Коверзнев зашарил биноклем по окопам... Вот и батарея в наших руках... А сколько пленных. Идут с поднятыми руками, растерянные, оглохшие...
Коверзнев, хватая пересохшим ртом раскалённый воздух, смахнул со лба пот. Облегчённо вздохнул: «Фронт прорван! Молодцы люблинцы! Ярков — герой! Не растерялся! Нет уж, шалишь, никакой он не истерик и не баба!.. Но почему его не поддерживают другие полки? Ведь люблинцы истекают кровью! Резервы! Резервы!»
Коверзнев сорвал телефонную трубку. Скорее, скорее! Немцы воспользовались тем, что снова замолчала наша артиллерия, и начали обстрел. Скорее, скорее!
С воем приближался снаряд. Только бы не сюда! Нужно успеть дозвониться! Нужно... Сильная взрывная волна бросила его куда-то вниз, в пустоту...
Глядя в знойное небо, Коверзнев никак не мог сообразить, долго ли лежал без сознания. Удивительно, что, заваленный досками, он не чувствовал их тяжести. И может быть, поэтому сначала решил взглянуть на часы, а потом уже выбираться на волю. Однако руки не подчинялись ему. Коверзнев с испугом попытался пошевелить ногами, но и они не слушались его усилий.
Он замер, ошеломлённый своей беспомощностью. И тут ещё более страшная мысль прокралась в его мозг: а может, и нет никакой тишины, по-прежнему грохочет канонада, а он просто оглох?..

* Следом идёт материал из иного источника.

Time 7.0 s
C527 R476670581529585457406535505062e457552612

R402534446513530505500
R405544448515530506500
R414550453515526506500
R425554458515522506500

Самое страшное было в том, что он всё понимал... Надо было взять себя в руки. Он осторожно огляделся и по ощерившейся рваными углами каменной стене догадался, что снаряд разворотил её и разметал деревянные сваи наблюдательного пункта. Вместе с досками настила был сброшен с высоты и Коверзнев. Осколки, очевидно, пощадили его.
— Я просто контужен, — произнёс громко Коверзнев и не услышал своего голоса.

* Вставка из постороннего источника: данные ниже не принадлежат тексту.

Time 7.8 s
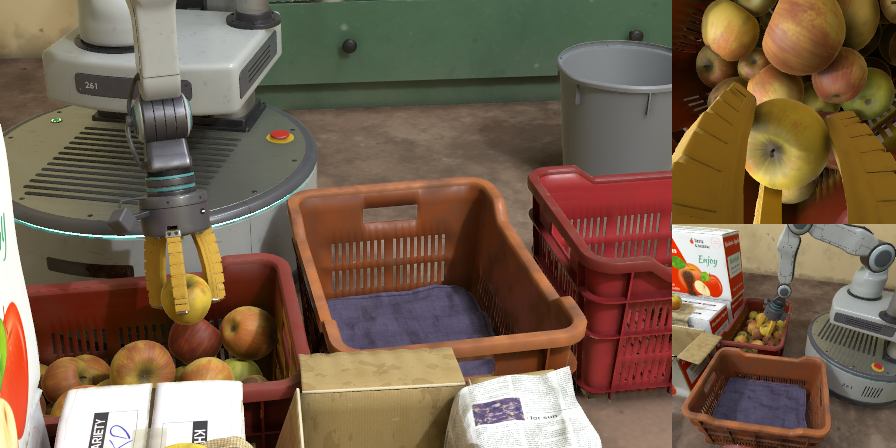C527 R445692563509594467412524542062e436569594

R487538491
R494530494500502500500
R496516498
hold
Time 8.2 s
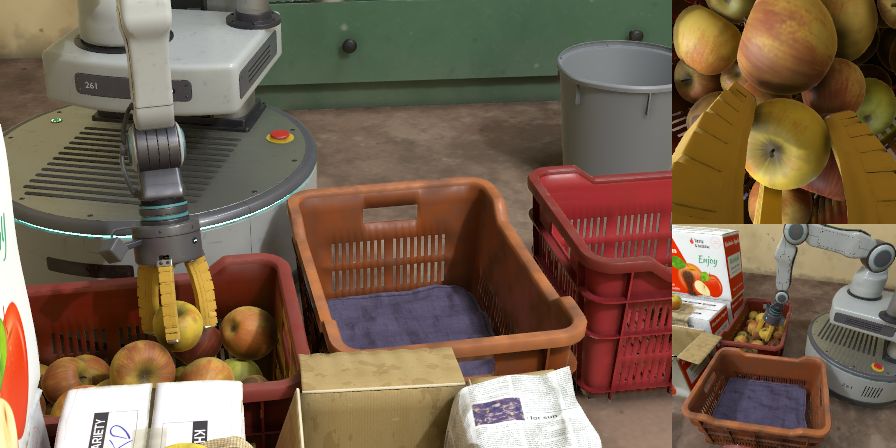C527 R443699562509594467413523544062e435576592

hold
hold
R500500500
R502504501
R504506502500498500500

Он прикрыл глаза и забылся на некоторое время. А когда открыл их, солнце уже скатилось к горизонту и тень, в которой он лежал, отступила в сторону. Тело по-прежнему было непослушным, и, вяло поразмышляв о сорвавшемся наступлении, он снова задремал.
Позже какое-то знакомое забытое ощущение на щеке вывело его из забытья. Он улыбнулся: муха! Она назойливо, деловито ползала по его щеке, и это «мирное» прикосновение было так неожиданно, что он совсем очнулся.

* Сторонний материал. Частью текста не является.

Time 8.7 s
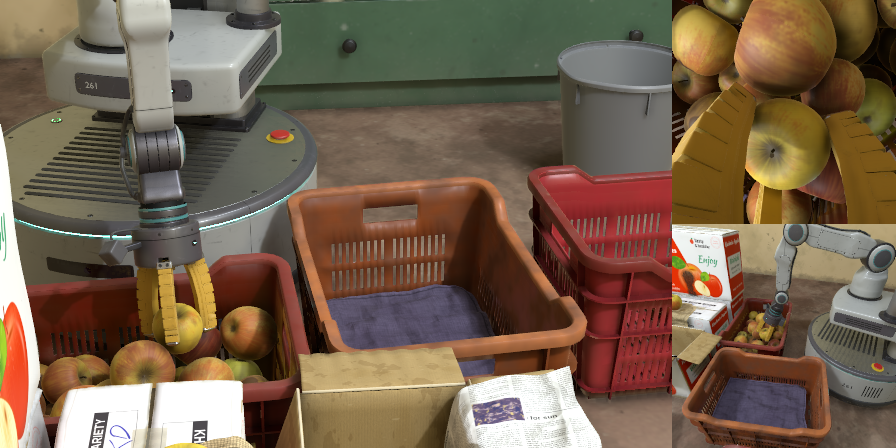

Не торопясь, попытался освободиться от деревянных обломков. Это ему удалось. Он поднялся на ноги и счастливо потянулся. Дрожащими руками достал трубку и закурил. От первой же затяжки его вырвало, и холодный пот покрыл лоб. Обессилев, Коверзнев уселся на траву и прислонился спиной к прохладному брандмауэру. Всё равно, несмотря ни на что, он был сейчас счастлив.
Он боялся только глухоты, но крики стрижей убедили его в том, что вокруг действительно стоит тишина.
Он долго сидел скорчившись и глядел на закат.
...Когда он осторожно спустился в землянку, Ярков поднял на него воспалённые глаза.
— Я был контужен, — глухо сказал Коверзнев и устало опустился на табуретку, но почему-то оказался на полу.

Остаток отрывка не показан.